Yup, this is me venting. Yup, future employers probably won’t like this post. Hell, if my current employer reads it I’m probably fired. I think it’s good to have a vent though and maybe this shows I effectively deal with stress in a positive way rather than blowing up at people…? I don’t know, but now I’ve vented.

Why, herro, SIUC

So, I’m now a student at SIUC. I’m attempting to gain a bachelor of science in Information Systems. To be honest, I’m thinking this is a lofty goal. My time constraints are pretty tight, and so I’m afraid that my coursework may suffer as a result.

60 hours/week driving and working.

56 hours/week sleeping (I wish).

20 hours/week dedicated to family.

That’s 136 hours per week already tied up. Now if I add in the recommended time for coursework @ 48 hours/week, I’m up to 184 hours out of 168 used up. I’m already negative and I haven’t included anything for just relaxing. I suppose if I reduce sleep to 6 hours/night then I should be able to make it. Still, I’m thinking this may have been a severe lapse in judgment on my part. Time will tell.

There are no jobs in America, and it is your fault

Go read this Time article. Yes, I know, I’m horrible for asking you to read.

Go read #3. Read it again. Once more now.

Why is our country hosed? Because the companies (executives) are here collecting fat paychecks. We peons are scraping to get by and buying crap at Wal-Mart, Target, Sears, etc. that is made in China. Hence middle-class jobs are gone. The execs get richer, and we have no middle-class anymore.

But that’s okay, you go save $1.25 on your toothbrushes while the Chinese buy your country with your money.

Germany has the right idea by supporting companies that produce/invest in-country. THAT is what we need here and now. Continental in Mount Vernon is German-owned. Guess what – if they can get a part from Germany instead of buying it up the street, they do it. THAT is how you keep an economy going.

PC work? Not for you.

The following story is true to my best recollection, and happened a couple of years ago.

I  shy away from working on personal computers for one major reason – people who are sue-happy. A PC is a machine, it breaks mechanically as well as by software. Had a woman who asked me to look at a PC, I did, and after I had her reboot, it would not come up. I left, after doing nothing to the PC other than plugging in a USB thumb drive (software tools I commonly use are on the thumb drive).

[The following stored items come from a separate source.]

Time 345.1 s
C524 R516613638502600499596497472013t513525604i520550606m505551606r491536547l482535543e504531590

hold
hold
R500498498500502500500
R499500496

She told me I had broken it and needed to pay to have it replaced after her ‘friend’ she gets weed from said it was non-repairable. We had a few missed phone calls back and forth, but I offered to pay 1/2 of the repair cost at a neutral shop to be nice. I should point out that she suggested I buy her a ~$1,500 laptop to replace the 5+ year old desktop her weed-buddy said I broke.

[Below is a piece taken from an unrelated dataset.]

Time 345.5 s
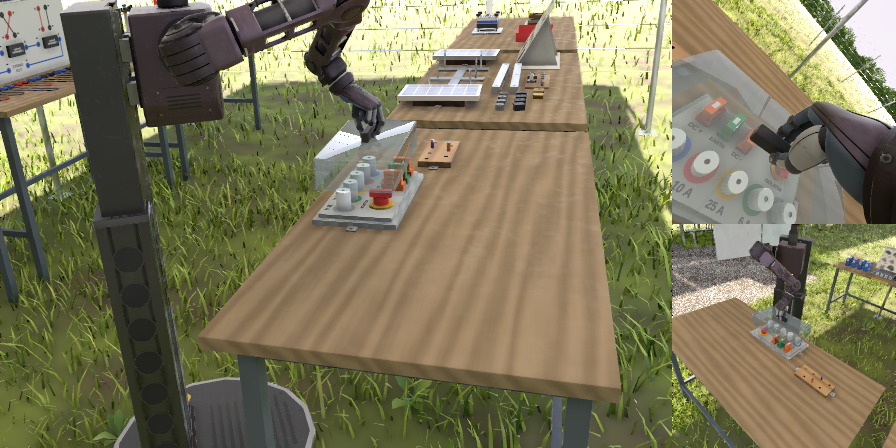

Then she contacted the MVPD who told her(according to her message) that I had likely downloaded personal information from her PC using my thumb drive (thanks for that, MVPD), and was a criminal planning to exploit that information. Finally she left me a message that said she had ‘better not find me out anywhere’ and that I should ‘come back by her house because her dogs have something for me’.

Long story short, I’m shying away from doing PC work for anyone other than immediate family. Until I am incorporated and have a much better liability policy, my family cannot afford the risk even though I love helping people.

I won’t mention her company for fear of being sued, but her family runs a local pest control company named ACME, beware.